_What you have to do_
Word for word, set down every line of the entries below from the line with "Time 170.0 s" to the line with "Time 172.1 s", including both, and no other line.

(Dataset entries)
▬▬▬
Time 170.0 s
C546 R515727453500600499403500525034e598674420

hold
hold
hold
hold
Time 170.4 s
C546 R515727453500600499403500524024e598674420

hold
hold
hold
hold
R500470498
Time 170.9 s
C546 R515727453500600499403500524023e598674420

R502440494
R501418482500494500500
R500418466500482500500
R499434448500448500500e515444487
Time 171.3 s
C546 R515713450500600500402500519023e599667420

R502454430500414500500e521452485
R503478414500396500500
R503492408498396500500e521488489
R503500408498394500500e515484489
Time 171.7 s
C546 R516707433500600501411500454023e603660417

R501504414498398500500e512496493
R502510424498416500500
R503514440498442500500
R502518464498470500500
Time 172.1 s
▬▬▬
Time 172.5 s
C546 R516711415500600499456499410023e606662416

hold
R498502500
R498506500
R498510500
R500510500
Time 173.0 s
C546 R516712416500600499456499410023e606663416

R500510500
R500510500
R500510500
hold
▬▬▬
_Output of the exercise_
Time 170.0 s
C546 R515727453500600499403500525034e598674420

hold
hold
hold
hold
Time 170.4 s
C546 R515727453500600499403500524024e598674420

hold
hold
hold
hold
R500470498
Time 170.9 s
C546 R515727453500600499403500524023e598674420

R502440494
R501418482500494500500
R500418466500482500500
R499434448500448500500e515444487
Time 171.3 s
C546 R515713450500600500402500519023e599667420

R502454430500414500500e521452485
R503478414500396500500
R503492408498396500500e521488489
R503500408498394500500e515484489
Time 171.7 s
C546 R516707433500600501411500454023e603660417

R501504414498398500500e512496493
R502510424498416500500
R503514440498442500500
R502518464498470500500
Time 172.1 s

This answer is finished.